By way of analogy, consider an old-fashioned printed dictionary with multiple
search aids built into it. This diagram shows how the different aids are similar
to levels of a skiplist:
At the highest level there are grooves on the edge
of the book that mark sections for each letter, A-Z. The search can continue by
looking at word prefixes centered at the top of each page. Next, guide
words at the top left and right of
each page show the span of words for each page. At the lowest level, a page is
scanned word by word.
A skiplist replicates something like this index structure in a digital form.

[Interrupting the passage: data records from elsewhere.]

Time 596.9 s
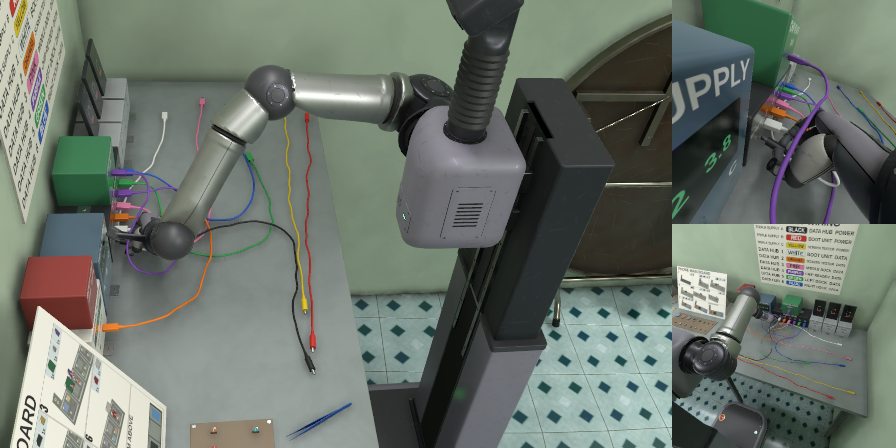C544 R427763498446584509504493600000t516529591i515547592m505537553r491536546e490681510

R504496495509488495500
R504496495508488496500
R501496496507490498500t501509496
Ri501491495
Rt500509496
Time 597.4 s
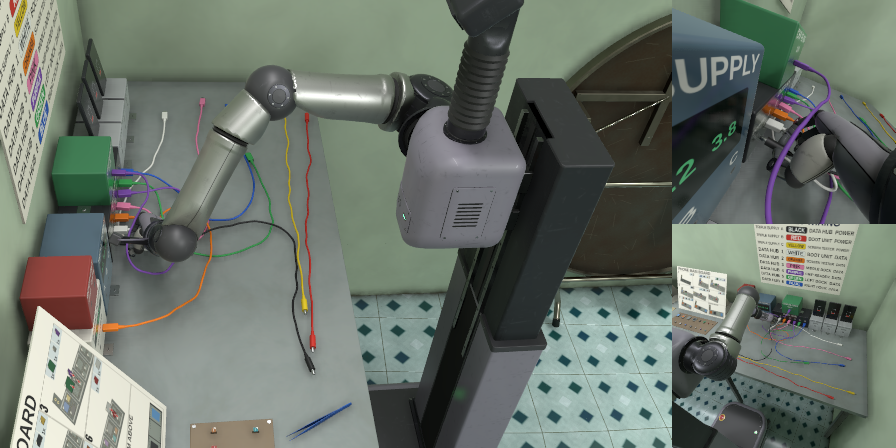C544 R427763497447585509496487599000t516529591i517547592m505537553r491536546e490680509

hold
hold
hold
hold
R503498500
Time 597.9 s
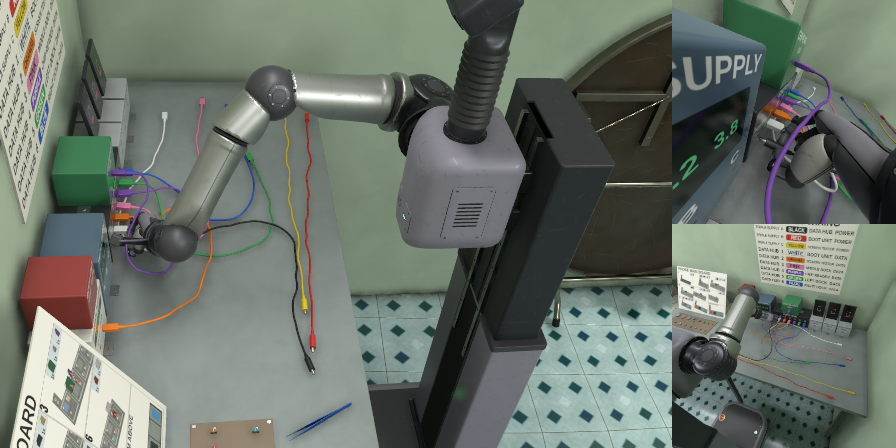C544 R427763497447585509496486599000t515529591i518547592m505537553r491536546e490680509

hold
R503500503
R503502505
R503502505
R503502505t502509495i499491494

History of kernel skiplists
Josh MacDonald investigated
cache-friendly skiplists
on Linux 2.4 more than a decade ago. His skiplists are more space-efficient than
rbtrees with more than 100 keys, searches are faster after 1,000 keys, and
deletions and insertions at 10,000 keys. He also performed various concurrency
experiments. When Josh posted an
RFC to
the kernel mailing list he presented them as a "solution waiting for
the right problem to come along". At the time, no discussion ensued, but
Chris later became aware of Josh's work during his research.
Unfortunately, Josh's implementation focused on reader/writer locks, which only
allow one writer at a time, and Chris told me that he wanted to use RCU.
Also, Josh's coding style differs from the kernel's and his macros make his code
a little difficult to work with.
Other well-known Linux kernel developers have experimented with skiplists
as well. Con
Kolivas initially thought they would be useful for his
BFS CPU scheduler. Ultimately,
BFS
experienced worse behavior in general when using skiplists,
so Con returned to his previous list structure.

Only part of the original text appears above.